Книга: Война на Востоке. Дневник командира моторизованной роты. 1941—1945
Назад: Там же, 13 августа 1941 года
Дальше: Днепропетровский мост

В районе села Николаевка, 16 августа 1941 года

Наконец-то мы снова были на марше и продвигались вдоль Днепра в юго-восточном направлении. Русские ожесточенно сопротивлялись, искусно минируя дороги. Поэтому перед началом движения саперам частенько приходилось их разминировать.

Внезапно прозвучала команда:

– Стой!

Оказалось, что перед головой колонны появились подразделения русского охранения. Однако гауптман Кочиус решил не терять времени и расчистить дорогу, бросив на противника стрелков-мотоциклистов, так как местность этому благоприятствовала. По его приказу мотоциклетные взводы и отделения построились в боевой порядок и помчались на неприятеля.

В наших ушах свистел встречный ветер, а в воздухе завывали снаряды. Я установил на коляске пулемет и, несмотря на ужасную тряску, пытался время от времени дать очередь по противнику. Мы приближались к нему все ближе и ближе, а неприятельский огонь становился все сильнее и сильнее. Стало ясно, что наши разведывательные группы недооценили численность врага.

Я освободил пулемет из крепления, взял его в правую руку и по-женски уселся на коляску. В трехстах метрах от неприятеля наши водители заложили крутой левый вираж, и меня, как на учениях, центробежной силой вынесло в сторону.
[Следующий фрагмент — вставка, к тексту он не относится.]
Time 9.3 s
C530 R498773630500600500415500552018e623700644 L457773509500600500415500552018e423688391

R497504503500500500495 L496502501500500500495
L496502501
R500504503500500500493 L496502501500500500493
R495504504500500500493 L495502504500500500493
Несмотря на неприятный удар пулеметом по ребрам, приземление в целом прошло удачно. Антек тоже приземлился благополучно и пополз ко мне по-пластунски. Я же открыл огонь, прикрывая отход мотоциклов, поскольку это был самый опасный момент. В результате все окончилось благополучно – мы не потеряли ни одной машины.

Первая часть атаки проходила согласно плану, однако противнику вскоре удалось опомниться от неожиданности – когда третий взвод попытался под огневым прикрытием остальных взводов броситься вперед, то попал под такой убийственный неприятельский огонь, что вынужден был залечь, понеся большие потери. Командиру роты ничего не оставалось, как отдать приказ:

– Окопаться!

Весь день рота пролежала как приколотая под нестерпимо жаркими лучами солнца. Русские непрерывно плевались из своих проклятых минометов. Казалось, что эти дьявольские штуки притащил с собой каждый третий из них. Мы же открывали ответный огонь только тогда, когда иваны начинали передвигаться на высоте слишком нахально. Вдобавок к минометному обстрелу и нестерпимой жаре добавились и русские истребители, которые подобно шершням то и дело появлялись в небе, ведя ураганный огонь по наземным целям. Всех, особенно раненых, мучила жажда, и мы едва дождались темноты, когда нас отвели назад.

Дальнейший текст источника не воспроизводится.